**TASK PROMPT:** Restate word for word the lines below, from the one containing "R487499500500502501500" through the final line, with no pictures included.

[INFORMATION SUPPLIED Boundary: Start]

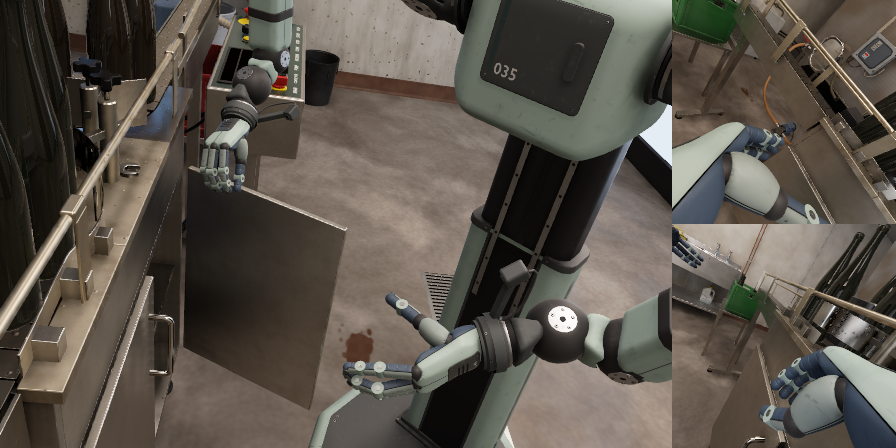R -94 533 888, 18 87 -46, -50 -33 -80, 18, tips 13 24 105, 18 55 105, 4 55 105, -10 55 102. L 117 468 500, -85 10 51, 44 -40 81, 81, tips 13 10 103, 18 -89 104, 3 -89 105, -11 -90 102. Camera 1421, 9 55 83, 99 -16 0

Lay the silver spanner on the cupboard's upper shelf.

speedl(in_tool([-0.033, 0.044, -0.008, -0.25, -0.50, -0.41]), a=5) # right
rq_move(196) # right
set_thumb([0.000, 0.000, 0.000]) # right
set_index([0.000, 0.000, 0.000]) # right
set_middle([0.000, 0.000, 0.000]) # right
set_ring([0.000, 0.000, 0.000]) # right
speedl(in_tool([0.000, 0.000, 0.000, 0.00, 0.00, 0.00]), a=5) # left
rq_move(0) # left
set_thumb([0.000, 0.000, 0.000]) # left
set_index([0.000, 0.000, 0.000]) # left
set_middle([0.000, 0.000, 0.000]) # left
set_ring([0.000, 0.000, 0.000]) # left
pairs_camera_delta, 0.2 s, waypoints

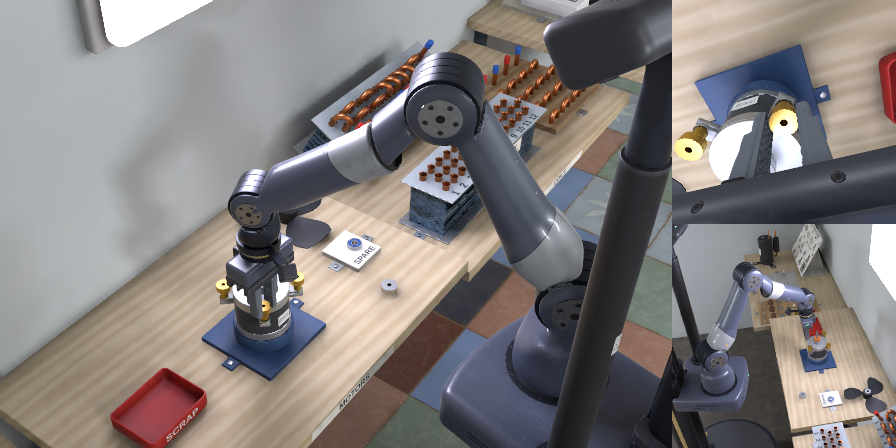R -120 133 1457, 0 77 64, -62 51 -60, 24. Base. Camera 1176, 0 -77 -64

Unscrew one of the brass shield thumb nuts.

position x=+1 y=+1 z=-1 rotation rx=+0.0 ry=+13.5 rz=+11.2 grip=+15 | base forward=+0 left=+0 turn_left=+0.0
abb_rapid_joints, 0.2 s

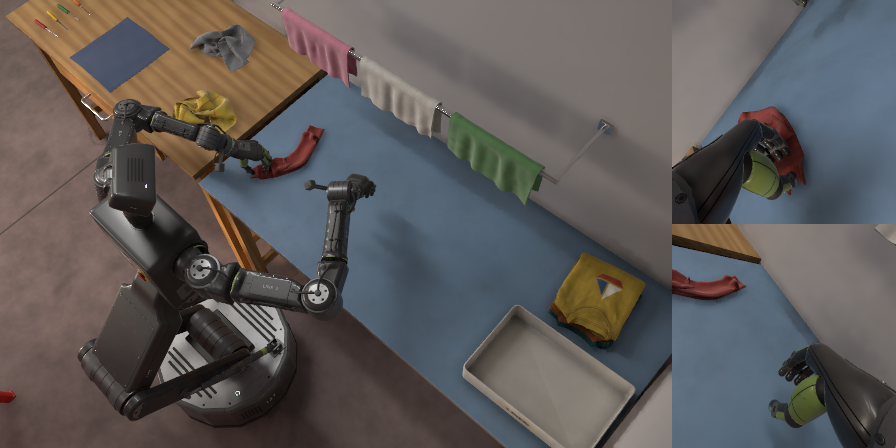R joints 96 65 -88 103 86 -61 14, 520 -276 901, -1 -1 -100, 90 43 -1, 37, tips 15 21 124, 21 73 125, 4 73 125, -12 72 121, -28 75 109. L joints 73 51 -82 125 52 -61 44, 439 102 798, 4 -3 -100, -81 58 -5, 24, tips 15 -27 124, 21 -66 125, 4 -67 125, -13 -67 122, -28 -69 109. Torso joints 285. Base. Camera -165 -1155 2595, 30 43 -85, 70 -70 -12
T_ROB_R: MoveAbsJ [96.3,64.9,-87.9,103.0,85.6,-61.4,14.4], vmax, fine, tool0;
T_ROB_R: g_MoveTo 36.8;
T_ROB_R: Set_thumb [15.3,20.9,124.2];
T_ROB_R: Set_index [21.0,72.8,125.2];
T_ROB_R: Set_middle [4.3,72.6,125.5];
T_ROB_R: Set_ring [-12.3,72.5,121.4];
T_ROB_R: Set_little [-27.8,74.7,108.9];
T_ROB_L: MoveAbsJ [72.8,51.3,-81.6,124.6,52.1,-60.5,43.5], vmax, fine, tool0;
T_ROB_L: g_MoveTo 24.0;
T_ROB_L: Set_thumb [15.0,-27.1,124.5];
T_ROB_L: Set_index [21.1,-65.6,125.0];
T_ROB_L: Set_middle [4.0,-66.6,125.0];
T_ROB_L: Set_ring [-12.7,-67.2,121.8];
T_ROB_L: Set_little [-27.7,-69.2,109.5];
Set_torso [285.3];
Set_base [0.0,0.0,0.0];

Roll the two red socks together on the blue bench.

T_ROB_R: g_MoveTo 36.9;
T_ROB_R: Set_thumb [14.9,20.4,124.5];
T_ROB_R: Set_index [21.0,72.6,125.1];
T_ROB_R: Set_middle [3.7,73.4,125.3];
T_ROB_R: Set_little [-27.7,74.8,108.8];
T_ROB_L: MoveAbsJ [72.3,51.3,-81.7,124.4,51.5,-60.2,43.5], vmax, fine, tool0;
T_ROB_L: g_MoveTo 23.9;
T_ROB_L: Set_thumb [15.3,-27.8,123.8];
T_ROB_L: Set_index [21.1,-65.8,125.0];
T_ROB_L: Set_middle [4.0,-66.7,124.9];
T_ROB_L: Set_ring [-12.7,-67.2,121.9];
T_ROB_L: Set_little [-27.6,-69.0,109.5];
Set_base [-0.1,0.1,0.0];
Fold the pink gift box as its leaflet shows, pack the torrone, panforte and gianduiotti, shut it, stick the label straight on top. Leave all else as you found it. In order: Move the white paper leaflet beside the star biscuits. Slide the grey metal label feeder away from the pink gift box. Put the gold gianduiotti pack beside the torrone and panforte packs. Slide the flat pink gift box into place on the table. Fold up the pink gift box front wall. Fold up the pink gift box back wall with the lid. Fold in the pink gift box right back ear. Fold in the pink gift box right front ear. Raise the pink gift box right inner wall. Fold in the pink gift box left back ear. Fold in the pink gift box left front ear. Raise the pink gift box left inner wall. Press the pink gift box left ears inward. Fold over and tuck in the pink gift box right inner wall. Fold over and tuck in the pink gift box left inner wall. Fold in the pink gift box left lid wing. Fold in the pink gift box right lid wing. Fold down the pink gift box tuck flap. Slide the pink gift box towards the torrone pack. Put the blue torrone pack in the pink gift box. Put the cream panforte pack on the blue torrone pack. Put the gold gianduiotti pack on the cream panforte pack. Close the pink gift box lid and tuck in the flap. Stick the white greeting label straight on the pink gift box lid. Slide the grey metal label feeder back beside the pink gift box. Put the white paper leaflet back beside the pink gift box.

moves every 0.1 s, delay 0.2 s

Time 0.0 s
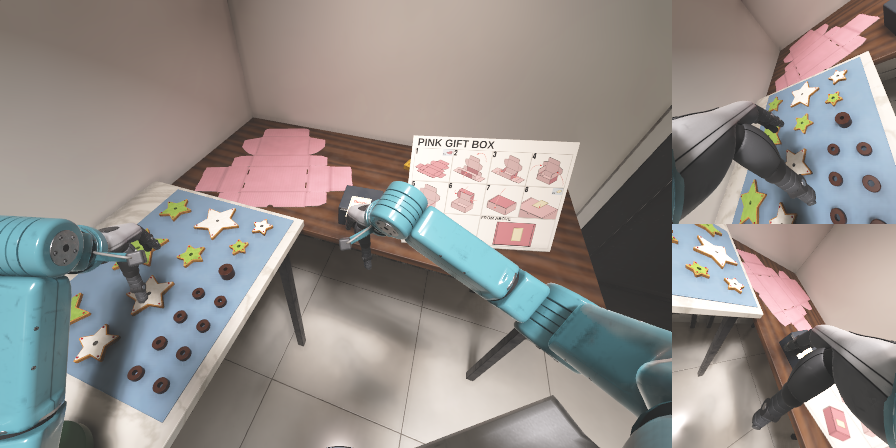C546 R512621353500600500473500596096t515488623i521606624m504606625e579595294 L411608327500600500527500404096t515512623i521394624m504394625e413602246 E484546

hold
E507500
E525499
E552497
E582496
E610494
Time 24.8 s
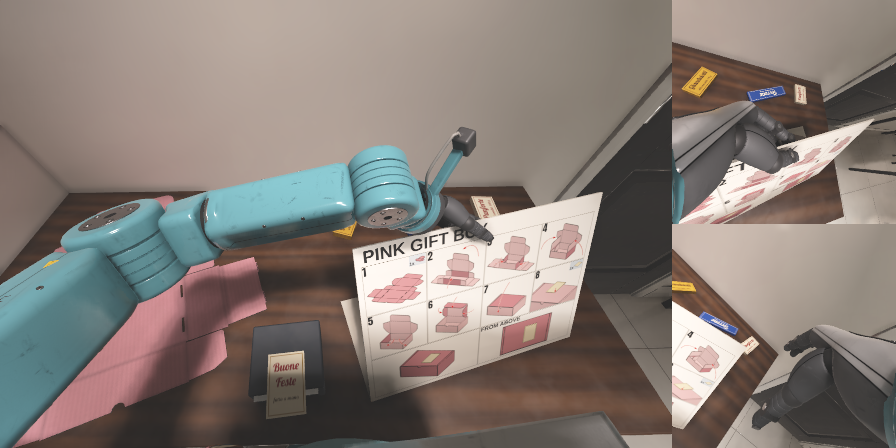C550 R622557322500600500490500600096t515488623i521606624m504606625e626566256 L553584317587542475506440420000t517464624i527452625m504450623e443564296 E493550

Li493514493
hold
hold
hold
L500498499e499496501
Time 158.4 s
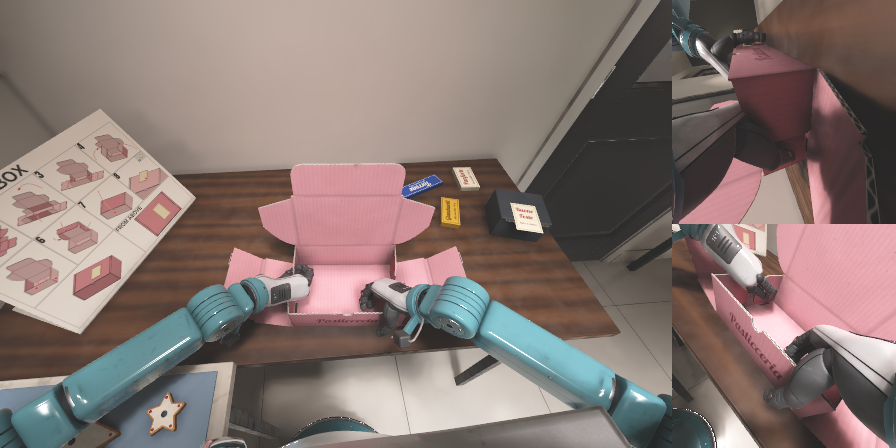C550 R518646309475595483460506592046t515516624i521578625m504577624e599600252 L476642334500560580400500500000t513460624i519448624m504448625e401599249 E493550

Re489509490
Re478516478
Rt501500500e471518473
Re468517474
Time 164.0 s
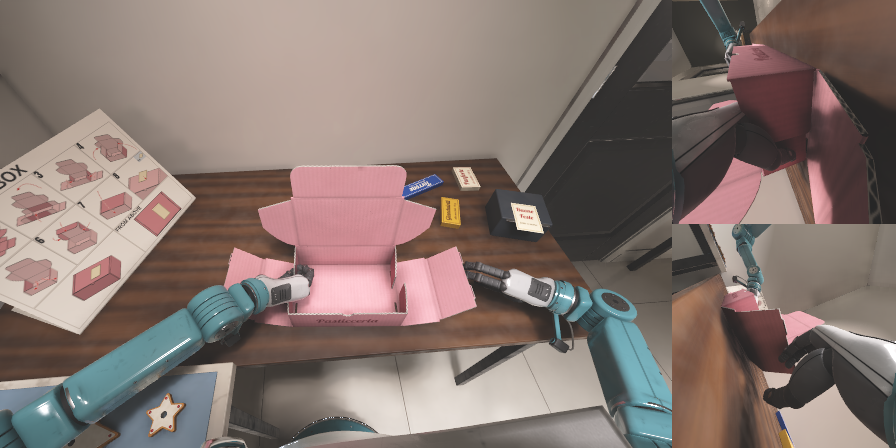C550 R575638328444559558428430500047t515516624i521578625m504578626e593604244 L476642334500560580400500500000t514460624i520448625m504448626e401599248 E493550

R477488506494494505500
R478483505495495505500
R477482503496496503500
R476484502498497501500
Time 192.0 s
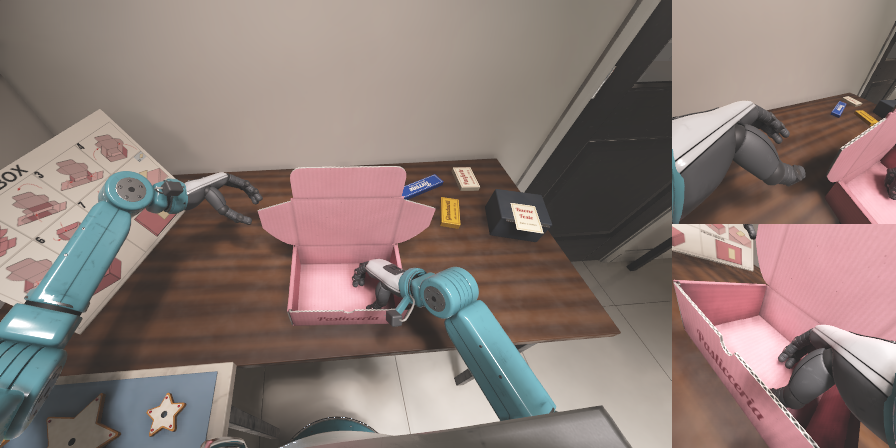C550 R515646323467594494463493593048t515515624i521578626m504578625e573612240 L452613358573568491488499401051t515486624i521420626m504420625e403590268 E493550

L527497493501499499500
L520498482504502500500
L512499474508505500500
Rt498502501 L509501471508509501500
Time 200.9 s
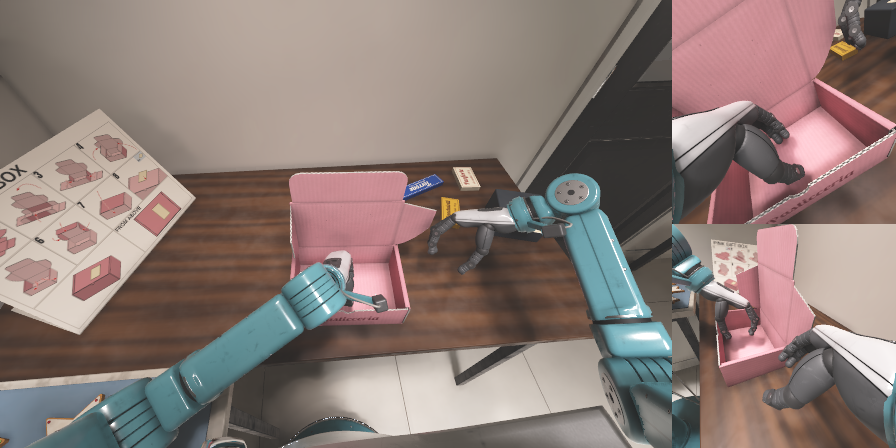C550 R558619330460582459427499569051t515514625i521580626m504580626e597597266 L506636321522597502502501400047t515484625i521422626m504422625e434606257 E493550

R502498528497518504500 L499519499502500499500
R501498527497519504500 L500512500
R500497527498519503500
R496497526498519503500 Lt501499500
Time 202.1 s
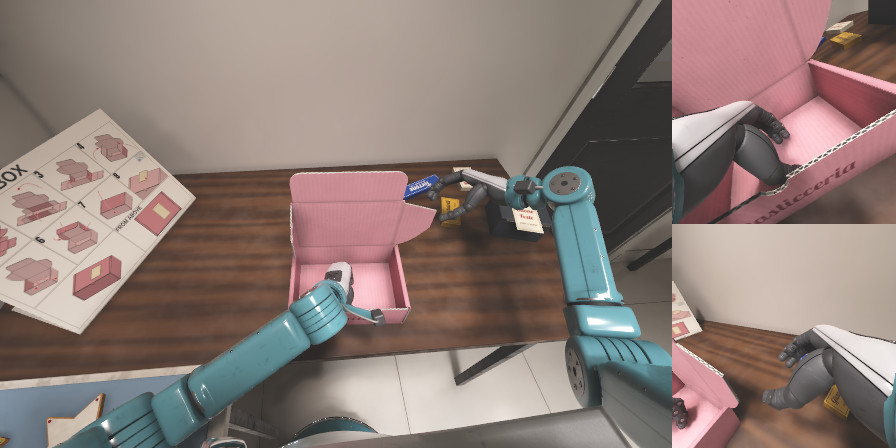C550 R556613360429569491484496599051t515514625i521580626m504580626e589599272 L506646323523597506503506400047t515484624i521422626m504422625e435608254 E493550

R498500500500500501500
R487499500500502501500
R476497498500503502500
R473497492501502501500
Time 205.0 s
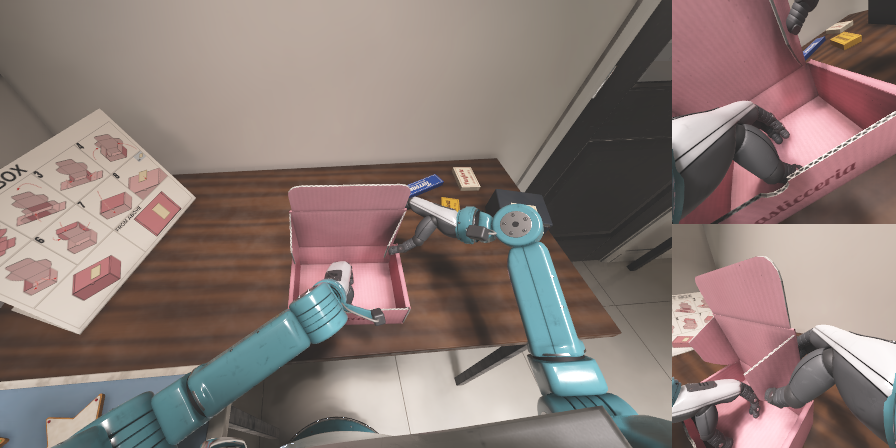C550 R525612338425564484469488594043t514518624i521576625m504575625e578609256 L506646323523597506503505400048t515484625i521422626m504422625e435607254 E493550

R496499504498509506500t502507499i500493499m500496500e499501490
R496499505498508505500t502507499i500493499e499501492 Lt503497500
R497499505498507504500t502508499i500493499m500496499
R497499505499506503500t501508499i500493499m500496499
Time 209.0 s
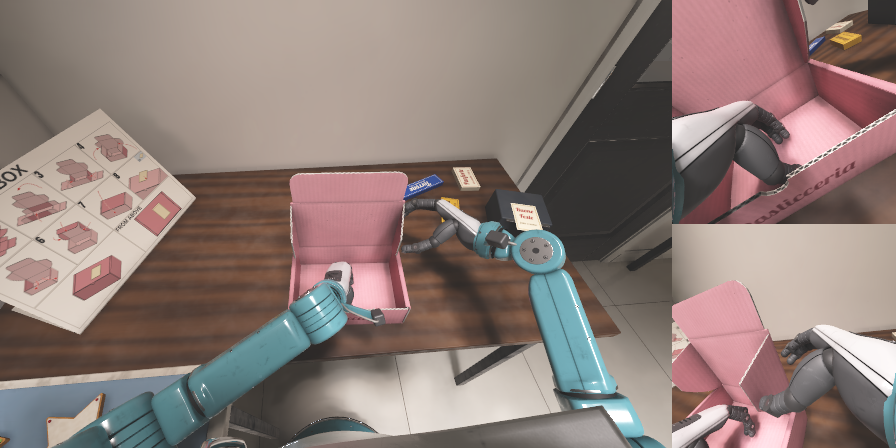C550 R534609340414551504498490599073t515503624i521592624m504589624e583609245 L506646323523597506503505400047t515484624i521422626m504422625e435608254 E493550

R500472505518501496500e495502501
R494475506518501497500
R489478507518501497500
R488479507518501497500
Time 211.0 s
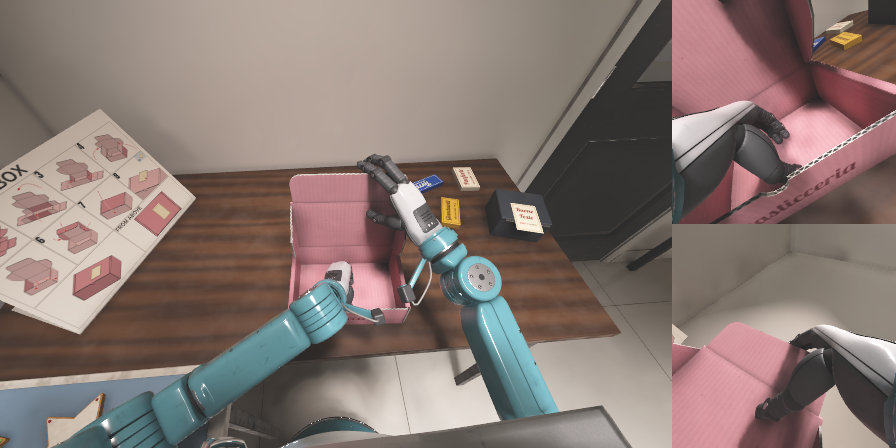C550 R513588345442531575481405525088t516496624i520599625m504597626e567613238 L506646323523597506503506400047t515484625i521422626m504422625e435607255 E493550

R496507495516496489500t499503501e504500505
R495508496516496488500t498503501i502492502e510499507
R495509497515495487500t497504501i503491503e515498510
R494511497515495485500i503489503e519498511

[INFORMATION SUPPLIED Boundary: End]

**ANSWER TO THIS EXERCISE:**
R487499500500502501500
R476497498500503502500
R473497492501502501500
Time 205.0 s
C550 R525612338425564484469488594043t514518624i521576625m504575625e578609256 L506646323523597506503505400048t515484625i521422626m504422625e435607254 E493550

R496499504498509506500t502507499i500493499m500496500e499501490
R496499505498508505500t502507499i500493499e499501492 Lt503497500
R497499505498507504500t502508499i500493499m500496499
R497499505499506503500t501508499i500493499m500496499
Time 209.0 s
C550 R534609340414551504498490599073t515503624i521592624m504589624e583609245 L506646323523597506503505400047t515484624i521422626m504422625e435608254 E493550

R500472505518501496500e495502501
R494475506518501497500
R489478507518501497500
R488479507518501497500
Time 211.0 s
C550 R513588345442531575481405525088t516496624i520599625m504597626e567613238 L506646323523597506503506400047t515484625i521422626m504422625e435607255 E493550

R496507495516496489500t499503501e504500505
R495508496516496488500t498503501i502492502e510499507
R495509497515495487500t497504501i503491503e515498510
R494511497515495485500i503489503e519498511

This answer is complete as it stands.